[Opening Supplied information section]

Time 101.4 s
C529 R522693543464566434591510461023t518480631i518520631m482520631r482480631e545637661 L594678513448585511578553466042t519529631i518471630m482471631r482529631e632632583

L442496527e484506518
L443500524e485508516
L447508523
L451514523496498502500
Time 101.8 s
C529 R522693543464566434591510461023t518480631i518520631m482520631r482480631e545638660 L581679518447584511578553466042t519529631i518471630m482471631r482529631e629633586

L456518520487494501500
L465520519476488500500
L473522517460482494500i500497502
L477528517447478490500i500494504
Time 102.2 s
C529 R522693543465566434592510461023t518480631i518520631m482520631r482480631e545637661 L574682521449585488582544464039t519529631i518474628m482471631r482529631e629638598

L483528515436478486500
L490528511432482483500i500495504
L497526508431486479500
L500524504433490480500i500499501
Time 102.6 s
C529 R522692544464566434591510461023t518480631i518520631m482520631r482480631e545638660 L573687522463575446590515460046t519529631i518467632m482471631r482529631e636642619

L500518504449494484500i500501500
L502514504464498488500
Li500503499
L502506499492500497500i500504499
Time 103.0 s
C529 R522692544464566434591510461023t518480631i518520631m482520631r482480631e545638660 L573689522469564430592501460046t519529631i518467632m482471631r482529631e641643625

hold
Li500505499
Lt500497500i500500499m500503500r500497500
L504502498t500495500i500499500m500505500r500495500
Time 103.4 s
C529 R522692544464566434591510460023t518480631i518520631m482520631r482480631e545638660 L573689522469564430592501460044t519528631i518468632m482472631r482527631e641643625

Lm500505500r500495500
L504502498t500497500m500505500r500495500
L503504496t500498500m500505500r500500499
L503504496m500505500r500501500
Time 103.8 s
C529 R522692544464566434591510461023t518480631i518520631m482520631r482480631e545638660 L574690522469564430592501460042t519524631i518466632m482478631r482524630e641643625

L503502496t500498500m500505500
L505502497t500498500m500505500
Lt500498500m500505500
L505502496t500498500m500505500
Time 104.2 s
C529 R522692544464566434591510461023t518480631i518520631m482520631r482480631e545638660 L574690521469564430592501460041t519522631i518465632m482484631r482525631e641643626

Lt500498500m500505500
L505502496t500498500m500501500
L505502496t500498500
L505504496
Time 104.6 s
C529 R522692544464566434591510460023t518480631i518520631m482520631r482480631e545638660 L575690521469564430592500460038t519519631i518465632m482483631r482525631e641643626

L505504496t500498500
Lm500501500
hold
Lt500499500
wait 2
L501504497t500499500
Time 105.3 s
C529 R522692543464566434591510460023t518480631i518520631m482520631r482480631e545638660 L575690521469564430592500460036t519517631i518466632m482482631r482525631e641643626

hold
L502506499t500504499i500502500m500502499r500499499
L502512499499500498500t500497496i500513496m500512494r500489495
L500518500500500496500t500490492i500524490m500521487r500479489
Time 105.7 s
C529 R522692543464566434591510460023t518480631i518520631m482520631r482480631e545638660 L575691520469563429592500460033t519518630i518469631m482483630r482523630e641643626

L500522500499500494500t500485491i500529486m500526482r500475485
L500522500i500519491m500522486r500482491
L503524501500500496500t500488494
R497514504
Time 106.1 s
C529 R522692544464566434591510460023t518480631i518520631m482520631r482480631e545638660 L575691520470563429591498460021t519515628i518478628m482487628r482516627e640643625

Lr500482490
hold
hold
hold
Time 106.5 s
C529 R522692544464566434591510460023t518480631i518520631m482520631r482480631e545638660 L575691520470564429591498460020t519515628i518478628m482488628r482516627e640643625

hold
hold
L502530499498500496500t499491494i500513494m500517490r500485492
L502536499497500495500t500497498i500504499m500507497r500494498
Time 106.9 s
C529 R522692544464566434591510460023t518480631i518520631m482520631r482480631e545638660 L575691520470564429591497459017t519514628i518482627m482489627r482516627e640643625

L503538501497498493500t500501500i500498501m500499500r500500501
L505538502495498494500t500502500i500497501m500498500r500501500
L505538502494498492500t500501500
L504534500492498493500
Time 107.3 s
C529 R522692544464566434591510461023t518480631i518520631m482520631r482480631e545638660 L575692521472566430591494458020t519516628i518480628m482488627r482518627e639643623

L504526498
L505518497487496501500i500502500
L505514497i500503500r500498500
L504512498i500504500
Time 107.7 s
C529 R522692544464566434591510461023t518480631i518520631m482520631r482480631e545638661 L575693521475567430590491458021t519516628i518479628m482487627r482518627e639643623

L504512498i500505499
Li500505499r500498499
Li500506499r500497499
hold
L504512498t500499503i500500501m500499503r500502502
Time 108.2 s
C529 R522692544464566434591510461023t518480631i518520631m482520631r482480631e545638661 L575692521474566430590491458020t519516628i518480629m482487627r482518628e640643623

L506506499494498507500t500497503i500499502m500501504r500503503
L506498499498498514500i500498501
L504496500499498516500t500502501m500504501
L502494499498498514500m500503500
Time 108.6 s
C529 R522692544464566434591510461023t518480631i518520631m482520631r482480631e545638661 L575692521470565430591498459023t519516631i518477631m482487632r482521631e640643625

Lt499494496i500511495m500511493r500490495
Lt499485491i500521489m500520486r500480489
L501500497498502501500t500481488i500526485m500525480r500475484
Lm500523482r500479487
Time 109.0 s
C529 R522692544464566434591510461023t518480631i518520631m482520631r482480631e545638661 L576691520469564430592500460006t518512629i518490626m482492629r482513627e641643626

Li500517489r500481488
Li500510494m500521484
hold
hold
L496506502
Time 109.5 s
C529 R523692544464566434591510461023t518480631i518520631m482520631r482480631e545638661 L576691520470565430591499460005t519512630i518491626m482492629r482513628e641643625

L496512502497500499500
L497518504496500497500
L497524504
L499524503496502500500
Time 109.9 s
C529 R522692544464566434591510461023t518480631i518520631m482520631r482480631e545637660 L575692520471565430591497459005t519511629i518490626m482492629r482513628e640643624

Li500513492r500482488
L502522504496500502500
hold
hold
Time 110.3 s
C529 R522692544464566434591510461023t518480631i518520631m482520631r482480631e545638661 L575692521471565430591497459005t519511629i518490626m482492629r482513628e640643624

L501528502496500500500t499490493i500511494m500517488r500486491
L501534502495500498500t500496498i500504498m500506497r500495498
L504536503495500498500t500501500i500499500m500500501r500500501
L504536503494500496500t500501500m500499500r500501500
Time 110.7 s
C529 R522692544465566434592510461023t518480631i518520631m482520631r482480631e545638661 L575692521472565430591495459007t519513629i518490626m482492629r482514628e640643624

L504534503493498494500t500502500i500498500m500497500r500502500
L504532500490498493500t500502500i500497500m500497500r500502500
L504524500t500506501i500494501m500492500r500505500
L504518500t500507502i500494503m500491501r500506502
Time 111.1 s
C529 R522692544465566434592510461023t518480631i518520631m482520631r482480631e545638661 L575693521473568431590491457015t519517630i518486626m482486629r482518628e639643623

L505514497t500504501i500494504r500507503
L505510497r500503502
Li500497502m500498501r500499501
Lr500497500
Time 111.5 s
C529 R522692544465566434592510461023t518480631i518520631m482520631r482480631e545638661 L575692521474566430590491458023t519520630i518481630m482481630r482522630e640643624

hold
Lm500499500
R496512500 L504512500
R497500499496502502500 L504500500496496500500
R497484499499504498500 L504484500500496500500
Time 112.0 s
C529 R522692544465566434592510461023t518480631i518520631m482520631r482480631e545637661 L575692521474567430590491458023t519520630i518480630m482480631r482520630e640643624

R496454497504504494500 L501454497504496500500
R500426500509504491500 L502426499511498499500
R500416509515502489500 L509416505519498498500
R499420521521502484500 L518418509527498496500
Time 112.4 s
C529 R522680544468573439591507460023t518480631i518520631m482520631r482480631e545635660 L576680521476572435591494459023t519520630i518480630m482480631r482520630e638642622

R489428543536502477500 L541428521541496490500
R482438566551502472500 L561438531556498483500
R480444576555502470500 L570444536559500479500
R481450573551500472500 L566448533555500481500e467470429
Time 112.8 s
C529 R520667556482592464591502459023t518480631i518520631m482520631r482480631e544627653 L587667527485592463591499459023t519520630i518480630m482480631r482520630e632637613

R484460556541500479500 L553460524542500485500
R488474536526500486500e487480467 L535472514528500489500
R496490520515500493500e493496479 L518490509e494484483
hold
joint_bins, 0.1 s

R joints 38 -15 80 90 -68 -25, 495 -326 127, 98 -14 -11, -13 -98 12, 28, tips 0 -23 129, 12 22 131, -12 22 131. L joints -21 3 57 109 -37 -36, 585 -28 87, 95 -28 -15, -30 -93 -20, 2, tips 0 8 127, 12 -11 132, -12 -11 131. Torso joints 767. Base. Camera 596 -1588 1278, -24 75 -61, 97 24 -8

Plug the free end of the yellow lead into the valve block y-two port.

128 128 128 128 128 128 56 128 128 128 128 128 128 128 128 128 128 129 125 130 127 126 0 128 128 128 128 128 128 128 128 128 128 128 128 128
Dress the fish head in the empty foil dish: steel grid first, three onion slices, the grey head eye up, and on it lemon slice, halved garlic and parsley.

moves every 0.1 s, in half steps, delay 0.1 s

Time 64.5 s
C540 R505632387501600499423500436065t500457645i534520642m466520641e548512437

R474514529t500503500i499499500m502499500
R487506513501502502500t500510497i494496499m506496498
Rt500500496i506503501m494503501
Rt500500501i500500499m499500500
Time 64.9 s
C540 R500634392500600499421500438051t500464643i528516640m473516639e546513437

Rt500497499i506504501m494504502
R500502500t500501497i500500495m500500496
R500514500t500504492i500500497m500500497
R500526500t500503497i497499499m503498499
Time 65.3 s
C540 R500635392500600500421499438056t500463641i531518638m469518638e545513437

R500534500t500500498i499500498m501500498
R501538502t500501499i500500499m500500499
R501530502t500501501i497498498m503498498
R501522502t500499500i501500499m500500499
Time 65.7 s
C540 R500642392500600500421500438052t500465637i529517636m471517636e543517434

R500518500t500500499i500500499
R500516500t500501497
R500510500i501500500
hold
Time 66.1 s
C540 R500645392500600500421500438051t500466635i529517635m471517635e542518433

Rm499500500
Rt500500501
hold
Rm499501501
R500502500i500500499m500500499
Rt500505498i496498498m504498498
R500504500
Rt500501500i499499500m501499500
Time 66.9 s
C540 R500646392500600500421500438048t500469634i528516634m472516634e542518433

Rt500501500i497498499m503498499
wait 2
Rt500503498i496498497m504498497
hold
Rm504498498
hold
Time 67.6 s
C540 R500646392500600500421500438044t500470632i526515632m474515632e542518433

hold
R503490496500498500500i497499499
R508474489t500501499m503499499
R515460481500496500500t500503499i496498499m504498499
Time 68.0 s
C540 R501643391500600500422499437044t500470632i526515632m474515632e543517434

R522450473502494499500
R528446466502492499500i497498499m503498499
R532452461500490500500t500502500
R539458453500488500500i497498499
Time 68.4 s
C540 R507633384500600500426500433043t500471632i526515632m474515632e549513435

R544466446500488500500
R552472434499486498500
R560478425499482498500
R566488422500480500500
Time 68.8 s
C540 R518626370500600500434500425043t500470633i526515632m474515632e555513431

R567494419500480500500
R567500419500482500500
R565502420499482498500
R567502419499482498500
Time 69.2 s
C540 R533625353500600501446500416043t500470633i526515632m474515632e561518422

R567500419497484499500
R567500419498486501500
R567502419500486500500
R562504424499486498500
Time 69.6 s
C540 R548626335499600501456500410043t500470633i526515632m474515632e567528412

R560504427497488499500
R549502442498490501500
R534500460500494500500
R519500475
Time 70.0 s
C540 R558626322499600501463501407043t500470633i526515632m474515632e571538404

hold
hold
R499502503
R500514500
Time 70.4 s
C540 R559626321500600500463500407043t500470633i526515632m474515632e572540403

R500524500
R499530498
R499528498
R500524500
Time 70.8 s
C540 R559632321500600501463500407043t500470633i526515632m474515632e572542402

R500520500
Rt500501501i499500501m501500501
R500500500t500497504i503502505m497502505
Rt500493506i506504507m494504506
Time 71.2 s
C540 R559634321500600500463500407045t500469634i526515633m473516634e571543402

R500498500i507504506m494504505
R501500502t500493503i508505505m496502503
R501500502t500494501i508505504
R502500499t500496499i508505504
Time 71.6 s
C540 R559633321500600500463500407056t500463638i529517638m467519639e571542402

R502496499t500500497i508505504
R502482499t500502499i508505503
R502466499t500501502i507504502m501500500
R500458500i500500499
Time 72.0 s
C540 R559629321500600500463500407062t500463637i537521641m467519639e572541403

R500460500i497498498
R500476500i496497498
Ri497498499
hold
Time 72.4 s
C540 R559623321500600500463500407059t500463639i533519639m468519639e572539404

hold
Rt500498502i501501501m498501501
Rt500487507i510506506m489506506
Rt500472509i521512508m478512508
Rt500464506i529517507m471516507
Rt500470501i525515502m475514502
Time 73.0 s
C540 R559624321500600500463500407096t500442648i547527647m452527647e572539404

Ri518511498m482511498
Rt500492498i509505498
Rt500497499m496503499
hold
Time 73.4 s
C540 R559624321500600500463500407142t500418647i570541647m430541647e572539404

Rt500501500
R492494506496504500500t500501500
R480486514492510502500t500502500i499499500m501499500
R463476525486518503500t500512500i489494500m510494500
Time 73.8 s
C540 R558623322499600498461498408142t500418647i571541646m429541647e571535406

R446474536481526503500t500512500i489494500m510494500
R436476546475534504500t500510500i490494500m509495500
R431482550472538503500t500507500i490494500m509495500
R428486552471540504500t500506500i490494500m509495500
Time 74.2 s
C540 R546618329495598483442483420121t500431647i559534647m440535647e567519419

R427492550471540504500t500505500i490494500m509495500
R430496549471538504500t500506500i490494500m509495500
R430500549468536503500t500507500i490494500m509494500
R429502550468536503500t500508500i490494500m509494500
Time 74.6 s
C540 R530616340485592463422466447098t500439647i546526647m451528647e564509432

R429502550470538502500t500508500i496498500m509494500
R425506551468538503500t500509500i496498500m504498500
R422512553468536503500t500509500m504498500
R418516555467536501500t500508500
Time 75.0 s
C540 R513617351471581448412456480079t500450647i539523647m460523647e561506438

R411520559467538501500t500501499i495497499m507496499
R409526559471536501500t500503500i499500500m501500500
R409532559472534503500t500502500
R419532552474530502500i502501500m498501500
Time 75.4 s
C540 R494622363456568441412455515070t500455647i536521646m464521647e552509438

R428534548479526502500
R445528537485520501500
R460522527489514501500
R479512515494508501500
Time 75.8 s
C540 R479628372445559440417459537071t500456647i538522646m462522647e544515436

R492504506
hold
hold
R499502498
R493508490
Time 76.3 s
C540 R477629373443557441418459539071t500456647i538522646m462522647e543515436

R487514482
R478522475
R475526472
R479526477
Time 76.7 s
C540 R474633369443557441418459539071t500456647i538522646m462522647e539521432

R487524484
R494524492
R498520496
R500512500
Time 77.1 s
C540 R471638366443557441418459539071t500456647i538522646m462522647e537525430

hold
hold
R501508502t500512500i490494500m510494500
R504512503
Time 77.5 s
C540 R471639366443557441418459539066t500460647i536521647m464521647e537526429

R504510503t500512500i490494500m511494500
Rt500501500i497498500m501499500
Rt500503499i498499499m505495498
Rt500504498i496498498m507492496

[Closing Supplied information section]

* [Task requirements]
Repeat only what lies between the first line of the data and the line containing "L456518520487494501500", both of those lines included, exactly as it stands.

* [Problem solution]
Time 101.4 s
C529 R522693543464566434591510461023t518480631i518520631m482520631r482480631e545637661 L594678513448585511578553466042t519529631i518471630m482471631r482529631e632632583

L442496527e484506518
L443500524e485508516
L447508523
L451514523496498502500
Time 101.8 s
C529 R522693543464566434591510461023t518480631i518520631m482520631r482480631e545638660 L581679518447584511578553466042t519529631i518471630m482471631r482529631e629633586

L456518520487494501500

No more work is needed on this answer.